Même si, la privatisation par essence traduit l’expansion et le triomphe des théories néolibérales, consacré au sein des institutions financières internationales. Et que celle-ci marque l’aboutissement d’un long processus de mise en œuvre des politiques néolibérales, à travers le cycle des programmes d’ajustement structurel ouvert à partir du milieu des années 1980. Il n’en demeure pas moins qu’elle caractérise la prédation économique de la famille Bongo, en chef de file Ali Bongo Ondimba, sur l’ensemble des richesses nationales.

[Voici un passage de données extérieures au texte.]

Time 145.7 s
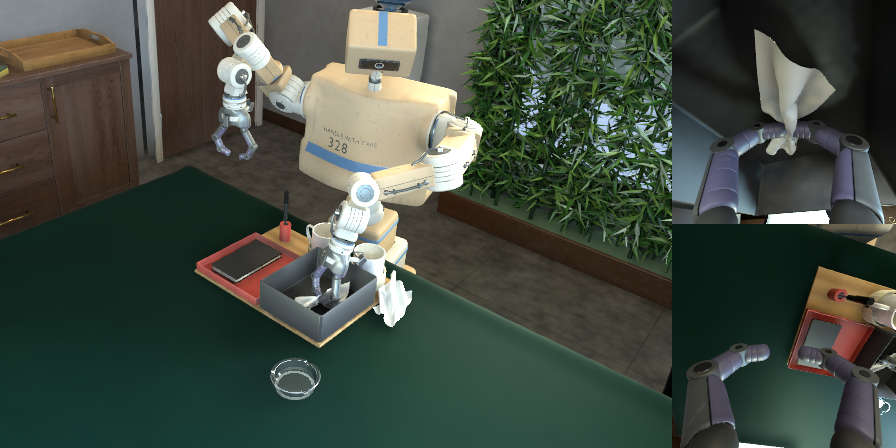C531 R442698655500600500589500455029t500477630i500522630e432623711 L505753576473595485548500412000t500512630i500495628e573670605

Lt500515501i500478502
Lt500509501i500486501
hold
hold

Alors que la constitution gabonaise en son article 14 stipule que « les fonctions du président de la République sont incompatibles avec l’exercice de toute […] activité à caractère lucratif ». Or, depuis qu’Ali Bongo est porté à la magistrature suprême en 2009, il est désormais au cœur de l’activité économique de Delta synergie dont les parts d’actions sont portées à plus de 30 %. Faisant de lui et sa sœur Pascaline Mferri Ondimba, les deux principaux héritiers de l’œuvre d’Omar Bongo Ondimba.

Cela dit, la prédation farouchement orchestrée par la famille Bongo au travers de la holding Delta Synergie représente la plus grande mafia économique que la Françafrique n’a jamais connue. Grâce à cette manœuvre d’enrichissement illicite, une poignée de membres du clan au pouvoir, au premier rang l’actuel président gabonais Ali Bongo, tirent des bénéfices personnels de toute l’activité économique du pays.